The International Republican Institute asserted that "Somaliland’s election was peaceful, without major incident and generally met international standards. Hundreds of thousands of Somalilanders turned out to vote in their fourth election, and although wanting international recognition, did not wait to continue to build their nascent democracy. The international community should credit such democratic progress and the example it sets for others."

==Results==
The Somaliland National Election Commission announced the results on 1 July 2010, the fiftieth anniversary of independence from Britain. They showed that Ahmed M. Mahamoud Silanyo had won the presidential election with just under 50% of the vote, defeating incumbent president Dahir Riyale Kahin, who received 33%.

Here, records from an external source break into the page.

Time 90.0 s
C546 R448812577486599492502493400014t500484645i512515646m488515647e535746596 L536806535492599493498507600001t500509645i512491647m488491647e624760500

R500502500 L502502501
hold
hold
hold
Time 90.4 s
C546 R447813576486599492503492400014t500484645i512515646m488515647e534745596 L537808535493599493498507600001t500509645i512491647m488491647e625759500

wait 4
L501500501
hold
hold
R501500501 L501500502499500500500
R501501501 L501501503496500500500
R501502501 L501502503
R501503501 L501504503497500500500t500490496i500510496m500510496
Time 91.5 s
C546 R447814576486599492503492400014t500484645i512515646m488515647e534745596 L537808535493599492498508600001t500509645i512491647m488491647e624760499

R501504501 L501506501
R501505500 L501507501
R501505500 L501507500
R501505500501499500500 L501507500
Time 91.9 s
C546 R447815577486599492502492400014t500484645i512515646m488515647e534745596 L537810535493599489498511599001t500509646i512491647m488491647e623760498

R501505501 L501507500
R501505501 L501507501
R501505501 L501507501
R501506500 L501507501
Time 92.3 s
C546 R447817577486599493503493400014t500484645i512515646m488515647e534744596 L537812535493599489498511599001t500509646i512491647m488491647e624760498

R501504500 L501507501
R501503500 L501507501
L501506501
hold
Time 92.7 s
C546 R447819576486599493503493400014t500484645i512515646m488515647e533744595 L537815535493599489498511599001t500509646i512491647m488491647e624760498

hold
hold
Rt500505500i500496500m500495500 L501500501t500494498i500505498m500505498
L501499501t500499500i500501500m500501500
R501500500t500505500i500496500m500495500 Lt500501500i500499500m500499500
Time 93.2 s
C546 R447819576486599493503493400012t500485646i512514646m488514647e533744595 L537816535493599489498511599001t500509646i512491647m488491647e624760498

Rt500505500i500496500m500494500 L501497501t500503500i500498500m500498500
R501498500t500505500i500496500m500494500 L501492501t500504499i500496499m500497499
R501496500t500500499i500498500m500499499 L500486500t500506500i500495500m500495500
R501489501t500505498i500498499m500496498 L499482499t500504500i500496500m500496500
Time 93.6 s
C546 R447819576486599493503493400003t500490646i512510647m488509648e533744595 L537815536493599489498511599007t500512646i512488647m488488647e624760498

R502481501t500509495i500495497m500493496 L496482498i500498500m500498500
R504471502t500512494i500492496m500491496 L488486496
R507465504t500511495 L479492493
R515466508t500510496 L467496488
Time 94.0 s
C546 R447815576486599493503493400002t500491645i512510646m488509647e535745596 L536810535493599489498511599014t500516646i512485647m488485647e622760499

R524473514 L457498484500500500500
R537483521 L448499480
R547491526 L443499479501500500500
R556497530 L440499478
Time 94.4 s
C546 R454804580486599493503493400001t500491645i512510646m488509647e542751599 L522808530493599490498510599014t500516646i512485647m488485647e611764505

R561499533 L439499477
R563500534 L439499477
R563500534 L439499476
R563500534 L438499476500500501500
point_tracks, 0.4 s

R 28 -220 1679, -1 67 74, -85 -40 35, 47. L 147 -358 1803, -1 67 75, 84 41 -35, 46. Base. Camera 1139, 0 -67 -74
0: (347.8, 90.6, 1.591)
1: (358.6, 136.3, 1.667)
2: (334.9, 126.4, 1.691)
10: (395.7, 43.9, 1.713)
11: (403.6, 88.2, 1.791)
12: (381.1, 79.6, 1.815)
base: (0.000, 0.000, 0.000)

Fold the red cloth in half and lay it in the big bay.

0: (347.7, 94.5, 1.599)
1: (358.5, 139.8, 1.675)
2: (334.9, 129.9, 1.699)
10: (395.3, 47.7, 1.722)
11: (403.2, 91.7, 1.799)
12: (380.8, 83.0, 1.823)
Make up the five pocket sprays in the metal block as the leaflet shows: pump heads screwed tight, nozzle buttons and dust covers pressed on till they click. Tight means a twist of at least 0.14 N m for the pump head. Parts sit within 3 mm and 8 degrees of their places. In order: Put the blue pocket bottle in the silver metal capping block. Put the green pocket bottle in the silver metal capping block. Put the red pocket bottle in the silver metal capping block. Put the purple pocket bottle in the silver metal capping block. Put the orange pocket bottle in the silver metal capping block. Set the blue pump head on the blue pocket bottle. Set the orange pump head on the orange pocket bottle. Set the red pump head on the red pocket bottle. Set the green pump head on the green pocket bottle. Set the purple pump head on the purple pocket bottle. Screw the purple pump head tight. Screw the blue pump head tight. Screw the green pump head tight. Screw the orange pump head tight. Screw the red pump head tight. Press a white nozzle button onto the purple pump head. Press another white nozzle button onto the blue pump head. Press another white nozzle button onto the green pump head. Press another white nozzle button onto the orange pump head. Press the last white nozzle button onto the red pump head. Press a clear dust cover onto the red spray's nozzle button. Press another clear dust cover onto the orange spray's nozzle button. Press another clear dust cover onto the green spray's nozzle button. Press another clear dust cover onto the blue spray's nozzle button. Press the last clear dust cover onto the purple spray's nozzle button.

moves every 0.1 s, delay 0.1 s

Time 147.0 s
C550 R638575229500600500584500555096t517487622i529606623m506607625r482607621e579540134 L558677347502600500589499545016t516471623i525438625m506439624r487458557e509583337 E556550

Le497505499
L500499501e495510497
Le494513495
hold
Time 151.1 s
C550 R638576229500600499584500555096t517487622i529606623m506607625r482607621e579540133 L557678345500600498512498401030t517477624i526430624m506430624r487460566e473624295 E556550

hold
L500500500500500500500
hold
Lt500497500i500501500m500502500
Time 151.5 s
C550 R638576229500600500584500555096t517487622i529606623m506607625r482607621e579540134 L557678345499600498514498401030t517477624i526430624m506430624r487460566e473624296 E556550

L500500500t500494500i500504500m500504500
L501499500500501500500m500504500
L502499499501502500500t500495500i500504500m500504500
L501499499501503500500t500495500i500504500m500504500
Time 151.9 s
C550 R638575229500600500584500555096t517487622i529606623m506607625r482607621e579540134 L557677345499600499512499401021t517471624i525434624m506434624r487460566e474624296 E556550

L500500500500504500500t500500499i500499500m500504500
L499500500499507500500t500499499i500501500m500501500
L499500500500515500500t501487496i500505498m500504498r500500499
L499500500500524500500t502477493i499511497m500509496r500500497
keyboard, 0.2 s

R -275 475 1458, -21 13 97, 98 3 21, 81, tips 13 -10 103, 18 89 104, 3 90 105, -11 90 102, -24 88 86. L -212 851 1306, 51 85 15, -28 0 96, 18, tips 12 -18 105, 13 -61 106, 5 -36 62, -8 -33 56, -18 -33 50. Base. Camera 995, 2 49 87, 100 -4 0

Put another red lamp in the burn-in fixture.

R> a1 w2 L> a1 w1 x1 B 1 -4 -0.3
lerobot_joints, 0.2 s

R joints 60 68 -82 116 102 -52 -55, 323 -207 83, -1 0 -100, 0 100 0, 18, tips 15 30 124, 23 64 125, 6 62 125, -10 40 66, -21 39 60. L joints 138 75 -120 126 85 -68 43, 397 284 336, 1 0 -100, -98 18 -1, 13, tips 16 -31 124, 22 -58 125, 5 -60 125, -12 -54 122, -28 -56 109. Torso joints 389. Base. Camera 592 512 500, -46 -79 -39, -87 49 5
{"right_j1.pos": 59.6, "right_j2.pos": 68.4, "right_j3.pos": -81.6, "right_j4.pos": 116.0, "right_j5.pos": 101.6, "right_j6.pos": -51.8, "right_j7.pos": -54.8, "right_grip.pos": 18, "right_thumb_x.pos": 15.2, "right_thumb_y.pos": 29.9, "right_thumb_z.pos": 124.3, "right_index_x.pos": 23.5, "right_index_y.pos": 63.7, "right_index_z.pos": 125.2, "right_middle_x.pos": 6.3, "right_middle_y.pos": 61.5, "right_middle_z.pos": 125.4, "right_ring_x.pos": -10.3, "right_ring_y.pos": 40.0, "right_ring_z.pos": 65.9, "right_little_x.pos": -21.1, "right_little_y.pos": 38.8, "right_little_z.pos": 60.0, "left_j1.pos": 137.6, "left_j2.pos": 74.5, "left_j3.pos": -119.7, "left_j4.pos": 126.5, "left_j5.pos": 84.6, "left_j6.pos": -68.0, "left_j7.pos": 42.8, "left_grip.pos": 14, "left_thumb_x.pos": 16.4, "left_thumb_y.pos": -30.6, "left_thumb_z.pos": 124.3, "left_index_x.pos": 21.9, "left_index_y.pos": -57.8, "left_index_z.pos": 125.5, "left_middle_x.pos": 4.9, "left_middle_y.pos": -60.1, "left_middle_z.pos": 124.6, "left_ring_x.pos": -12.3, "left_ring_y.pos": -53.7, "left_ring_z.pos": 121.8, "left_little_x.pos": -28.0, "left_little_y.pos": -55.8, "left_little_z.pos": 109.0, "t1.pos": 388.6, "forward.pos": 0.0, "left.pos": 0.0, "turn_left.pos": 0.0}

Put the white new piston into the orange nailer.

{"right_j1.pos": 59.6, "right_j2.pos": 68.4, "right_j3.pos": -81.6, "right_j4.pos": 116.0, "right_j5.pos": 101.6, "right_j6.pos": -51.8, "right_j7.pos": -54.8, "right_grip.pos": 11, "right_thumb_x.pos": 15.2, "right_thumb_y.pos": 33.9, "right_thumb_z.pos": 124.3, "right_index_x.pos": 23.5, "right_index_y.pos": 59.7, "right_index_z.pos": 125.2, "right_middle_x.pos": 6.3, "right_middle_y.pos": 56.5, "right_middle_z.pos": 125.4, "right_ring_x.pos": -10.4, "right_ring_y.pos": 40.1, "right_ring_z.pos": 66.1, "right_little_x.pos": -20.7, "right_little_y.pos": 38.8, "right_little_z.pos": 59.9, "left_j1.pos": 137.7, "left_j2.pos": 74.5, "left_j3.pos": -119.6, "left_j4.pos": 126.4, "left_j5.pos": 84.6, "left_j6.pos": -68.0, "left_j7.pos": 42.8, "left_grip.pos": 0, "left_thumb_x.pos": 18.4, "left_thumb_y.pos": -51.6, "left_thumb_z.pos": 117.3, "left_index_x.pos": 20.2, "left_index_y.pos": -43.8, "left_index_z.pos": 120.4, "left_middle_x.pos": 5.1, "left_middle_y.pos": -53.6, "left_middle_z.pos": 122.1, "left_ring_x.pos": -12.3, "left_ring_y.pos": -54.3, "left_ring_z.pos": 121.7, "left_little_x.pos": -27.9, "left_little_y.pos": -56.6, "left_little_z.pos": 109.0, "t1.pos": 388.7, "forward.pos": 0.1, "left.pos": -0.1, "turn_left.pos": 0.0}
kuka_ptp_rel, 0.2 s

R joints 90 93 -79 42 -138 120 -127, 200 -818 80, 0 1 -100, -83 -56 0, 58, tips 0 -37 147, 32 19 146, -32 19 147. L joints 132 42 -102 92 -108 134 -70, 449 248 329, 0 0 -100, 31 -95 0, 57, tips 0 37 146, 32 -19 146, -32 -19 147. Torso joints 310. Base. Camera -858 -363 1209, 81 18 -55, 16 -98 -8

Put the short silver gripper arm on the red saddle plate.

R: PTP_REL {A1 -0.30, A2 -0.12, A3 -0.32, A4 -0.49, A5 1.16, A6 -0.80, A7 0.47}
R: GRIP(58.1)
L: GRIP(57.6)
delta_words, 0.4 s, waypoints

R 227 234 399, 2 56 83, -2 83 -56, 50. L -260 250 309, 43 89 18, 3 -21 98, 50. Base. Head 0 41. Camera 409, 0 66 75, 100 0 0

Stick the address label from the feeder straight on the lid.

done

| Candidate |  | Running mate | Party | Votes | % |
|  | Ahmed Mahamoud Silanyo | Abdirahman Saylici | Peace, Unity, and Development Party | 266,906 | 49.59 |
|  | Dahir Riyale Kahin | Ahmed Yusuf Yasin | United Peoples' Democratic Party | 178,881 | 33.23 |
|  | Faysal Ali Warabe | Mohammad Rashid | For Justice and Development | 92,459 | 17.18 |
| Total |  |  |  | 538,246 | 100.00 |
| Total votes |  |  |  | 538,246 | – |
| Registered voters/turnout |  |  |  | 1,069,914 | 50.31 |
Source: NEC, African Elections Database

===By district===

Legend
|  | Kulmiye victory |  | UDUB victory |

| # | Region | District | KULMIYE |  | UDUB |  | UCID |  | Total votes |  | Margin |  |
| Votes | % | Votes | % | Votes | % | Votes | % | Votes | % |
| 1 | Awdal | Saylac | 3,209 | 42.0% | 4,256 | 55.6% | 184 | 2.4% | 7,649 | 1.4% | -1,047 | -13.7% |
| 2 | Awdal | Lughaya | 2,074 | 48.3% | 2,080 | 48.4% | 143 | 3.3% | 4,297 | 0.8% | -6 | -0.1% |
| 3 | Awdal | Boorame | 9,218 | 16.4% | 44,443 | 79.0% | 2,584 | 4.6% | 56,245 | 10.4% | -35,225 | -62.6% |
| 4 | Awdal | Baki | 3,951 | 30.1% | 8,826 | 67.1% | 370 | 2.8% | 13,147 | 2.4% | -4,875 | -37.1% |
| 5 | Maroodi Jeex | Gabiley | 38,305 | 72.3% | 12,841 | 24.2% | 1,858 | 3.5% | 53,004 | 9.8% | 25,464 | 48.0% |
| 6 | Maroodi Jeex | Hargeysa | 73,884 | 44.7% | 40,919 | 24.7% | 50,616 | 30.6% | 165,419 | 30.7% | 32,965 | 19.9% |
| 7 | Maroodi Jeex | Bali Gubadle | 4,984 | 66.4% | 1,813 | 24.2% | 709 | 9.4% | 7,506 | 1.4% | 3,171 | 42.2% |
| 8 | Maroodi Jeex | Sallaxley | 999 | 8.9% | 423 | 3.8% | 9,800 | 87.3% | 11,222 | 2.1% | 576 | 5.1% |
| 9 | Saaxil | Berbera | 8,115 | 38.3% | 11,046 | 52.1% | 2,048 | 9.7% | 21,209 | 3.9% | -2,931 | -13.8% |
| 10 | Saaxil | Sheekh | 2,433 | 30.4% | 4,507 | 56.3% | 1,062 | 13.3% | 8,002 | 1.5% | -2,074 | -25.9% |
| 11 | Togdheer | Burco | 63,554 | 71.1% | 16,824 | 18.8% | 8,999 | 10.1% | 89,377 | 16.6% | 46,730 | 52.3% |
| 12 | Togdheer | Oodweyne | 4,940 | 33.9% | 4,480 | 30.8% | 5,146 | 35.3% | 14,566 | 2.7% | 460 | 3.2% |
| 13 | Togdheer | Buuhoodle | 7,252 | 94.1% | 309 | 4.0% | 149 | 1.9% | 7,710 | 1.4% | 6,943 | 90.1% |
| 14 | Sool | Caynabo | 13,509 | 80.6% | 2,317 | 13.8% | 933 | 5.6% | 16,759 | 3.1% | 11,192 | 66.8% |
| 15 | Sool | Laascaanood | 1,848 | 44.9% | 1,717 | 41.7% | 554 | 13.4% | 4,119 | 0.8% | 131 | 3.2% |
| 16 | Sool | Xudun | 0 | 0.0% | 0 | 0.0% | 0 | 0.0% | 0 | 0.0% | 0 | 0.0% |
| 17 | Sanaag | Gar'adag | 4,131 | 81.8% | 735 | 14.5% | 186 | 3.7% | 5,052 | 0.9% | 3,396 | 67.2% |
| 18 | Sanaag | Ceel Afweyn | 9,313 | 66.3% | 2,762 | 19.7% | 1,971 | 14.0% | 14,046 | 2.6% | 6,551 | 46.6% |
| 19 | Sanaag | Ceerigaabo | 15,061 | 39.5% | 18,849 | 49.5% | 4,182 | 11.0% | 38,092 | 7.1% | -3,788 | -9.9% |
| 20 | Sanaag | Badhan | 126 | 6.9% | 734 | 40.2% | 965 | 52.9% | 1,825 | 0.3% | -608 | -33.3% |
| 21 | Sanaag | Dhahar | 0 | 0.0% | 0 | 0.0% | 0 | 0.0% | 0 | 0.0% | 0 | 0.0% |
| Total |  |  | 266,906 | 49.5% | 179,881 | 33.4% | 92,459 | 17.15% | 538,246 | 100% | -87,025 | -16.14% |
Source: NEC

==Aftermath==
After the results were announced, Kahin congratulated Silanyo and reiterated that he would step down. Silanyo was sworn in on 27 July at a ceremony.